The European Network of Rare Disease Helplines (ENRDHL) was established by EURORDIS and its partners with the aim of providing support and facilitating the exchange of experiences and information among national helplines across Europe. Currently, the network comprises 17 European helplines, with new countries joining upon meeting the necessary criteria.

Croatia signed the resolution to join the European Network of Rare Disease Helplines (ENRDHL) in 2011. A decision was made for the Croatian Rare Disease Helpline to begin operations in January 2012, following the guidelines of ENRDHL and participating in the annual analysis of caller profiles, rare diagnoses, call purposes, and responses provided. Once a year, a representative of the Croatian Alliance for Rare Diseases attends joint workshops with all representatives of ENRDHL.

Since 2013, the Croatian Alliance for Rare Diseases has employed its first specialist, a social worker, and today, the Rare Disease Helpline is staffed by two social workers and a psychologist who provide psychosocial support to over 1,000 regular users and an average of 100 new users annually. In eight years of operation, a total of 7,814 inquiries have been answered.

The professionals respond to inquiries about rights related to social welfare, healthcare, pension systems, education, and other areas, handle requests, complaints, questions related to transportation, provide updates, organize student internships with users, arrange social activities such as theater visits, connect individuals with the same diagnosis in Croatia and the region, educate other professionals in helping professions, and offer individual or group psychological counseling to users.
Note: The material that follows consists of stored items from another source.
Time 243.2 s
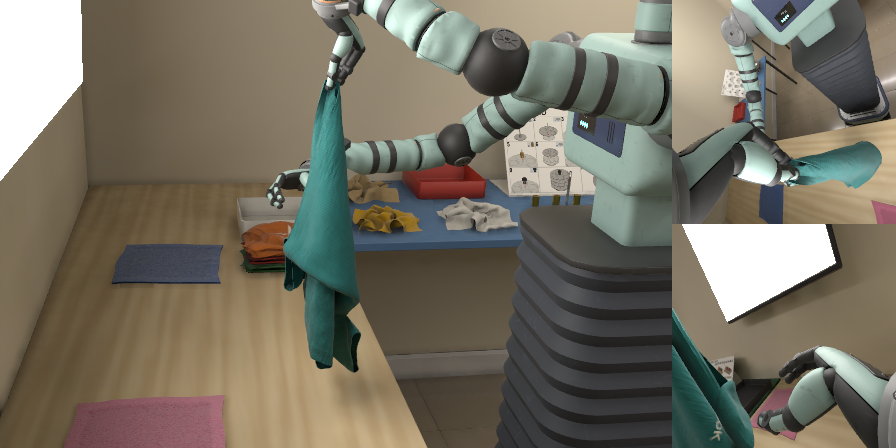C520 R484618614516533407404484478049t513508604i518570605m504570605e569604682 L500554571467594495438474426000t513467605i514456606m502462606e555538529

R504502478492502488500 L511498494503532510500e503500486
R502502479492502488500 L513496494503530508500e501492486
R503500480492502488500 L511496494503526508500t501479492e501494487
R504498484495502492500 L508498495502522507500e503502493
For medical inquiries (such as information about the disease, treatment methods, and available therapies), medical students from the Faculty of Medicine in Zagreb, who became involved in 2014, play a crucial role in the operation of the Rare Disease Helpline. The Students' Rare Disease Helpline has been active for six consecutive years and continuously enhances its operations each year. The student volunteers provide detailed, verified information on rare diagnoses, which is invaluable to users.

The student volunteers demonstrate a high level of responsibility, professionalism, and motivation when working with rare diseases. Currently, the Students’ Rare Disease Helpline consists of four senior volunteers, who have been active for several years, and thirteen new volunteers. Senior volunteers mentor the new volunteers and assist them in addressing newly received cases. When tasked with preparing information about a rare disease, which is the most frequent scenario, they typically consult the following authoritative websites: Genetic and Rare Diseases Information Center (GARD), National Institutes of Health (NIH), and Orphanet.
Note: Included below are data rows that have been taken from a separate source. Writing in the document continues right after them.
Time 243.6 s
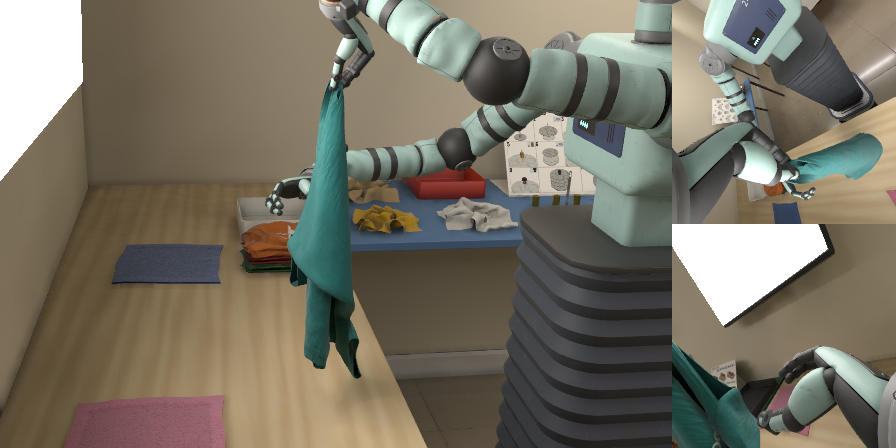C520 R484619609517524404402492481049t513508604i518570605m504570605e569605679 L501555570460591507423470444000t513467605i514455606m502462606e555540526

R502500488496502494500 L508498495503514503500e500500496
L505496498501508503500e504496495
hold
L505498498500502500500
In instances where the information cannot be found, the volunteers consult medical professionals specializing in rare diseases or specific fields. In addition to gathering all relevant information, writing expert articles, and actively participating in national conferences on rare diseases and other public events organized by the Croatian Alliance for Rare Diseases and the Society for Rare Diseases within the Croatian Medical Association (HLZ), the student volunteers also organized the inaugural Student Symposium on Rare Diseases this year, in observance of Rare Disease Day, at the Faculty of Medicine.